Foreign Policy Blogs

The Somalia Crisis

The Somalia Crisis 

At The New York Times Naruddin Farah, a Somalian writer who lives in Cape Town, provides some insight into the situation in Somalia from the vantage point as an insider-outsider who was tapped as a short term emissary between his native country's two main warring factions. He is not optimistic that peace will take hold:

. . . [I]n the end, the only way out of the current impasse is to resume dialogue between the two principal parties to the conflict. I now know from personal experience how difficult this is. President Yusuf has said that the Islamists' claim to represent a religious constituency does not sit well with his administration.

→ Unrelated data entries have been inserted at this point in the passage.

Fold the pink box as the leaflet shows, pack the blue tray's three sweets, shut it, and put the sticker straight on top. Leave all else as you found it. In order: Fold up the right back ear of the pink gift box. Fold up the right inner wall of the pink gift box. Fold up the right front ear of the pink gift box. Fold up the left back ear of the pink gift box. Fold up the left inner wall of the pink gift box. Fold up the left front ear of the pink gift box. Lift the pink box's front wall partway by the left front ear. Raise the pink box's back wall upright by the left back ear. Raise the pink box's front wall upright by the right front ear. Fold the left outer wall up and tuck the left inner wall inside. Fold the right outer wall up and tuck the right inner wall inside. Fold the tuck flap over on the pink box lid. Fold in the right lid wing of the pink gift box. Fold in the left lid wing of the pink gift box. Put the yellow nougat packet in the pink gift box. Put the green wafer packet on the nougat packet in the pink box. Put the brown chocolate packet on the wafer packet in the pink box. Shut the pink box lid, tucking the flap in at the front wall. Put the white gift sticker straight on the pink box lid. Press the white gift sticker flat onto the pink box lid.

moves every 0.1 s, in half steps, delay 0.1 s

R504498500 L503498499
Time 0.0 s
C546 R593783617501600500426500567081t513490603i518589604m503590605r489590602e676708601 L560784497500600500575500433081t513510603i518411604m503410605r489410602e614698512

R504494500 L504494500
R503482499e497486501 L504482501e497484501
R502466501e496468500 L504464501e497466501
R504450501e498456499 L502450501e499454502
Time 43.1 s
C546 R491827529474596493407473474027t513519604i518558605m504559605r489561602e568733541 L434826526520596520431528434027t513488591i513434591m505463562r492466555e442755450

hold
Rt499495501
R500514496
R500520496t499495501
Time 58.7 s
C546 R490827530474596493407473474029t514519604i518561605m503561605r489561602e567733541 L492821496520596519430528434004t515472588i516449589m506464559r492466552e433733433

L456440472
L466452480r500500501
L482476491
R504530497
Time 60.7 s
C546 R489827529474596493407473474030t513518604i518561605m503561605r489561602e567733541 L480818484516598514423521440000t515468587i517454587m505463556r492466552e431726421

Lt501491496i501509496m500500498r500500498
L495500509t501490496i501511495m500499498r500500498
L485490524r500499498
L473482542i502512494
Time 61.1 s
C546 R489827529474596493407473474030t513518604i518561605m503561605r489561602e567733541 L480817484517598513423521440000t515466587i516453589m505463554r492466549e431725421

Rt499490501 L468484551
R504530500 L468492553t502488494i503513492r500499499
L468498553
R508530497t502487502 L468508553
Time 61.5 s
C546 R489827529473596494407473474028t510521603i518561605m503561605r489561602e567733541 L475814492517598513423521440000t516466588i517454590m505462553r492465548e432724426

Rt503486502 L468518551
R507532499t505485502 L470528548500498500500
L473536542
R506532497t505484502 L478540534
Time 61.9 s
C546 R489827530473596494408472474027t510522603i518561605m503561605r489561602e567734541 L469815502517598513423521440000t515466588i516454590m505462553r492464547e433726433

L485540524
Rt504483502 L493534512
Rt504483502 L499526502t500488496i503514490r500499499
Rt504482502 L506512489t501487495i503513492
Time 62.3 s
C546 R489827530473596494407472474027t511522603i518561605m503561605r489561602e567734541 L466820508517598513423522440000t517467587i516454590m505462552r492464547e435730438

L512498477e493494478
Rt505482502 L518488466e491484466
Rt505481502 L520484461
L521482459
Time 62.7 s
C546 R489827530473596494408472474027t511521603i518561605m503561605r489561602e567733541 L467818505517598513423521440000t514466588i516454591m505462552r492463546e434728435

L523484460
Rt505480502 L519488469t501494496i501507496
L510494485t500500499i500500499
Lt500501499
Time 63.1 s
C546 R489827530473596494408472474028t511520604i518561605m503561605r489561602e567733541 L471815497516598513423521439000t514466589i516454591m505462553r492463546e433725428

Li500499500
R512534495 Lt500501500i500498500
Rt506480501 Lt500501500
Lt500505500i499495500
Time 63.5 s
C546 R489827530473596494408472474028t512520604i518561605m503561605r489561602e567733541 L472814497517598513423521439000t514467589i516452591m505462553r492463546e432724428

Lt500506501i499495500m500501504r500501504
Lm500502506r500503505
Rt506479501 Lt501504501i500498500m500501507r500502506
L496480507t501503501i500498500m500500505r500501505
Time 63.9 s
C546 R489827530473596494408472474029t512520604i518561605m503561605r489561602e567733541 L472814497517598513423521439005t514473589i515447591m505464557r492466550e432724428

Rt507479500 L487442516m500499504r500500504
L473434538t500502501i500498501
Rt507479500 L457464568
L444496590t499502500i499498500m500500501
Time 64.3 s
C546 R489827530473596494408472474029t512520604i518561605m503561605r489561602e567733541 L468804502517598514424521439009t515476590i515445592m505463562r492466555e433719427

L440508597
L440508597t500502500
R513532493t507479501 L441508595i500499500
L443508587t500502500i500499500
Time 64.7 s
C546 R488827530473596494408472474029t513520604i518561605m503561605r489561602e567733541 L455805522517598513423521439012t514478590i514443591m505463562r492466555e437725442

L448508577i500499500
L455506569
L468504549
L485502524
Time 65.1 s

At the same time, the exiled Islamists are endorsing or openly engaging in violence. Assassinations of political figures, exploding roadside bombs in which peacekeepers or innocent bystanders lose their lives: these must stop.

Both sides must give. Most Somalis believe that the Islamists deserve a place at the table; they have been disempowered through invasion by an occupying force, which must withdraw, the sooner the better.

Genuine negotiations will not be easy. I found this out the hard way. But Somalis must consider the alternative: the violence will continue and the rest of the world will continue to use land as a playground for intervention.

While the world's attention is so often focused on the conflicts in the Middle East, one of the next great testing grounds of radical Islam versus both its moderate counterpart and the non-Muslim world will play out in the Horn of Africa with Somalia at the epicenter. It would behoove the West to pay far more attention to this crisis.